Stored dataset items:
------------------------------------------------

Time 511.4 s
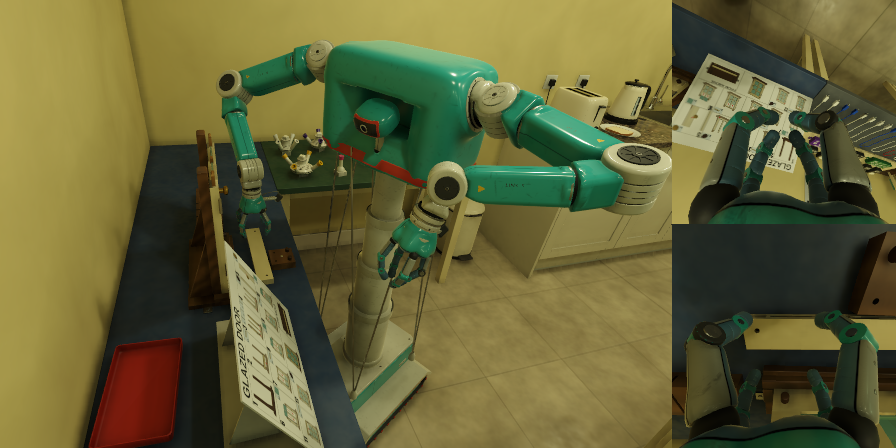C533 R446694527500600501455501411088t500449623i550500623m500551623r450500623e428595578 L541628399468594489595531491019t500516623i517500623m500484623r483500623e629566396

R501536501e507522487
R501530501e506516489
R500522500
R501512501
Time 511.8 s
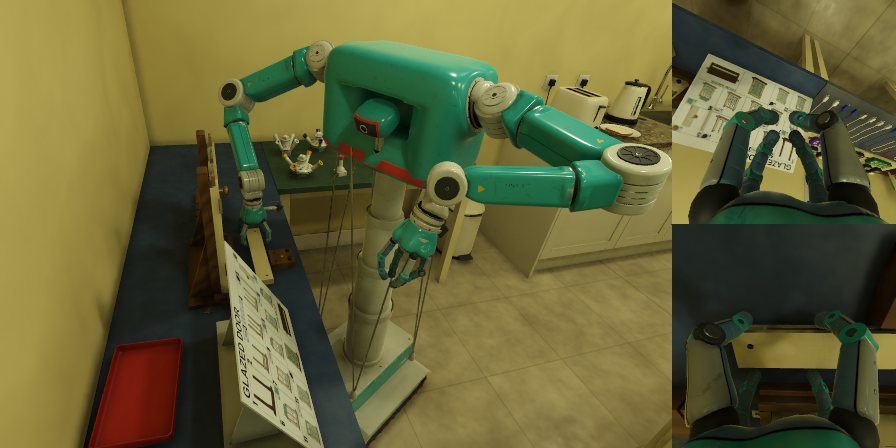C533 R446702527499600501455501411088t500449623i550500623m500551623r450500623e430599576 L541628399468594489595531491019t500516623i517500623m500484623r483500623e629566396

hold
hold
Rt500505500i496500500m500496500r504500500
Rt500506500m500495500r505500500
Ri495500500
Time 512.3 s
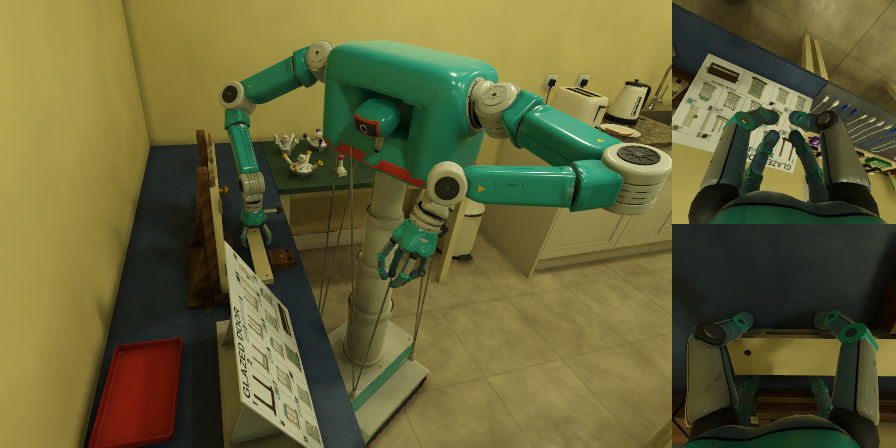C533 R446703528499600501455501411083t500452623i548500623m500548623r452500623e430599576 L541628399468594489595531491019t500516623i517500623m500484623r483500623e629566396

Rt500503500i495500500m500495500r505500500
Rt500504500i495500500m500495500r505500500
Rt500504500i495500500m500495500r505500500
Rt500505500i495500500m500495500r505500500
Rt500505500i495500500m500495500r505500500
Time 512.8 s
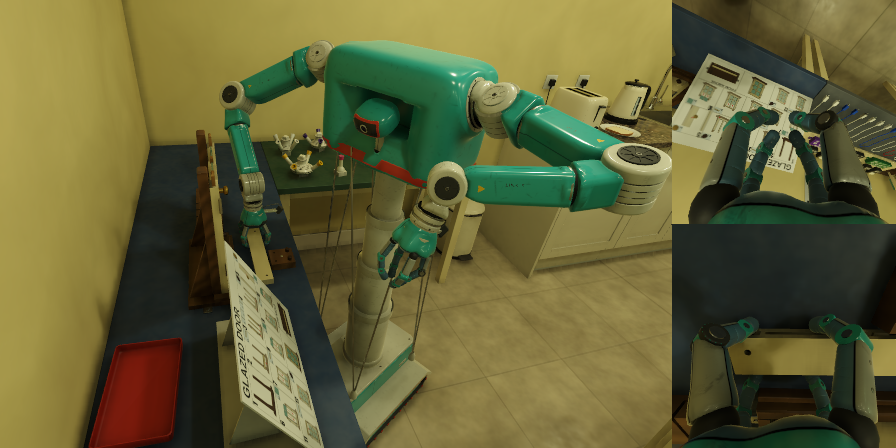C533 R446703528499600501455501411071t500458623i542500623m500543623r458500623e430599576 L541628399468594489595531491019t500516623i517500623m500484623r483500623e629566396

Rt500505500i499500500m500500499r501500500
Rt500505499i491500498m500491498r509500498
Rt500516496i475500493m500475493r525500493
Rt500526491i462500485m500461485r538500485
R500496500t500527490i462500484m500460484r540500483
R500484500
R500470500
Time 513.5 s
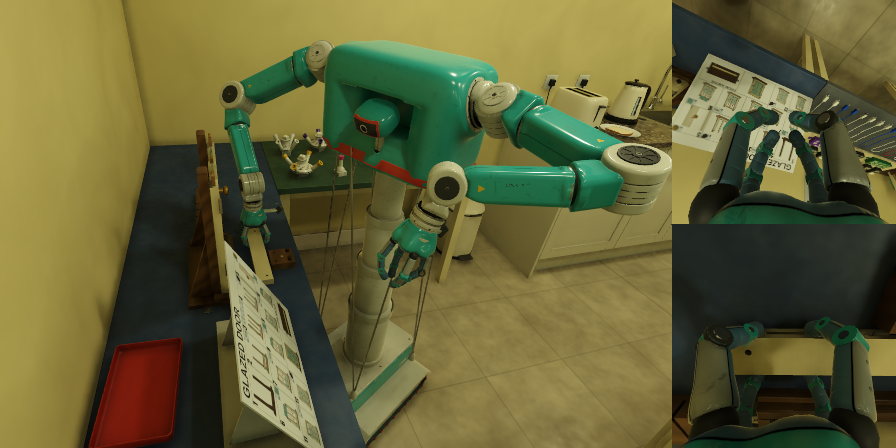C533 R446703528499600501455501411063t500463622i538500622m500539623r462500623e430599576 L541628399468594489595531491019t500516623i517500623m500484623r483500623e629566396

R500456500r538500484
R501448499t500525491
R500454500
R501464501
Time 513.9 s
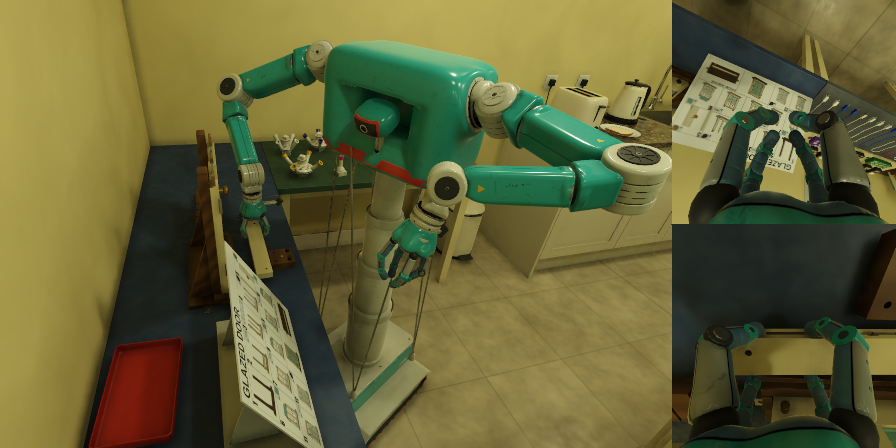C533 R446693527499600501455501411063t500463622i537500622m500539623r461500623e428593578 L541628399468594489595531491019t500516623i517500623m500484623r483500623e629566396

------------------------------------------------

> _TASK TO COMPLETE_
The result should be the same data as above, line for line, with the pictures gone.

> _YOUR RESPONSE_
Time 511.4 s
C533 R446694527500600501455501411088t500449623i550500623m500551623r450500623e428595578 L541628399468594489595531491019t500516623i517500623m500484623r483500623e629566396

R501536501e507522487
R501530501e506516489
R500522500
R501512501
Time 511.8 s
C533 R446702527499600501455501411088t500449623i550500623m500551623r450500623e430599576 L541628399468594489595531491019t500516623i517500623m500484623r483500623e629566396

hold
hold
Rt500505500i496500500m500496500r504500500
Rt500506500m500495500r505500500
Ri495500500
Time 512.3 s
C533 R446703528499600501455501411083t500452623i548500623m500548623r452500623e430599576 L541628399468594489595531491019t500516623i517500623m500484623r483500623e629566396

Rt500503500i495500500m500495500r505500500
Rt500504500i495500500m500495500r505500500
Rt500504500i495500500m500495500r505500500
Rt500505500i495500500m500495500r505500500
Rt500505500i495500500m500495500r505500500
Time 512.8 s
C533 R446703528499600501455501411071t500458623i542500623m500543623r458500623e430599576 L541628399468594489595531491019t500516623i517500623m500484623r483500623e629566396

Rt500505500i499500500m500500499r501500500
Rt500505499i491500498m500491498r509500498
Rt500516496i475500493m500475493r525500493
Rt500526491i462500485m500461485r538500485
R500496500t500527490i462500484m500460484r540500483
R500484500
R500470500
Time 513.5 s
C533 R446703528499600501455501411063t500463622i538500622m500539623r462500623e430599576 L541628399468594489595531491019t500516623i517500623m500484623r483500623e629566396

R500456500r538500484
R501448499t500525491
R500454500
R501464501
Time 513.9 s
C533 R446693527499600501455501411063t500463622i537500622m500539623r461500623e428593578 L541628399468594489595531491019t500516623i517500623m500484623r483500623e629566396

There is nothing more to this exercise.